Dalam upaya mengamankan pelaksanaan Asian Electoral Stakeholder Forum III (AESF III)yang akan dilaksanakan tanggal 22-26 Agustus 2016 di Provinsi Bali, Komisi Pemilhan Umum (KPU) Republik Indonesia dan KPU Provinsi Bali selaku tuan rumah terus melaksankan koordinasi dengan aparat keamanan, Kamis kemarin dilaksanakan koordinasi dengan Polda Bali yang diterima langsung oleh Wakapolda Bali (4/8/2016). Nampaknya Polda Bali menaruh atensi yang luar biasa terhadap kegiatan-kegiatan yang dilaksanakan oleh KPU. Sebagai bukti atensi Polda Bali dalam audiensi yang dikoordinasikan melalui Whatsapp, Anggota KPU RI Ferry Kurnia Rizkiansyah didampingi oleh Kepala Biro dan Wakil Kepala Biro Perencanaan Sekretariat Jenderal KPU RI, Ketua KPU BaliI Dewa Kade  Wiarsa Raka Sandi, dan AnggotaI Wayan Jondra serta Kadek Wirati diterima langsung oleh Wakapolda Bali. Dalam diskusi yang cukup cair nampaknya Wakapolda Bali telah memahami latar belakang pemilihan tempat konfrensi ini di Discovery Kartika Plaza. Walaupun sedikit terbuka, hotel ini, namun Wakapolda Bali menjajikan pelaksanaan pengamanan secara proporsional.

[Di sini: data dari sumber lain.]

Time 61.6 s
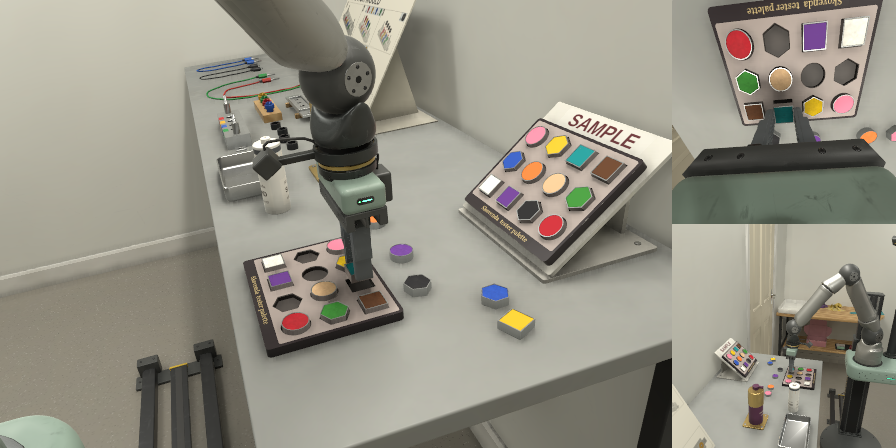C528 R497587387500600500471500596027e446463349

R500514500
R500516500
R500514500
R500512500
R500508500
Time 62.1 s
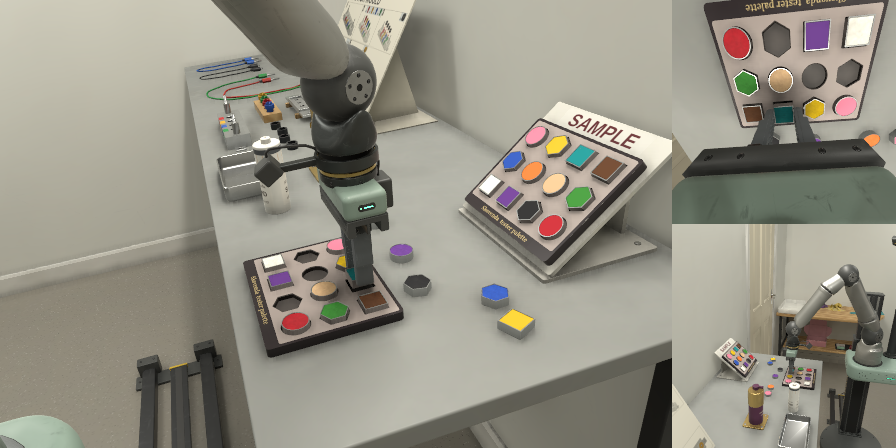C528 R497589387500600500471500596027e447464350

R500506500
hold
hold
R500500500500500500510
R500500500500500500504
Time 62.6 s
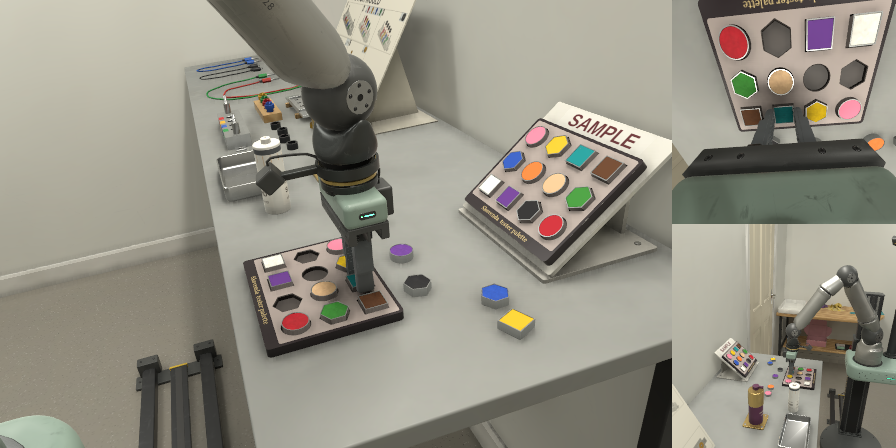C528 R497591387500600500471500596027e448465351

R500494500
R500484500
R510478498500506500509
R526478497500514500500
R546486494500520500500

Anggota KPU RI Ferry Kurnia Rizkiansyah, pada kesempatan tersebut memaparkan rencana pelaksanaan AESF tersebut, menyangkut peserta, narasumber, dan akan dibuka oleh Presiden RI. Menanggapi hal ini, Wakapolda Bali didampingi KaroOp, Dir Intel, Satlantas, mengharapkan agar dilaksanakan koordinasi lebih lanjut terkait dengan kegiatan yang pasti guna penyiapan sistem pengamanan yang memadai. Terlebih jika Presiden yang membuka agar KPU berkoordinasi dengan Pangdam selaku Panglima pengamanan Presiden di Bali. Dalam kesempatan yang baik tersebut Anggota KPU RI Ferry Kurnia Rizkiansyah, menitipkan keamanan pelaksanaan Pilkada Kabupaten Buleleng yang sedianya dilaksanakan tahun 2017. Menanggapi hal tersebut Wakapolda menyatakan kesiapannya, terlebih Wakapolda, Danrem, dan Gubernur dari Buleleng, tentu sudah menjadi kewajiban Polda untuk mengamankannya. Audiensi yang berlangsung kekeluargaan ini ditutup dengan foto bersama di lobby Mapolda Bali.(wj)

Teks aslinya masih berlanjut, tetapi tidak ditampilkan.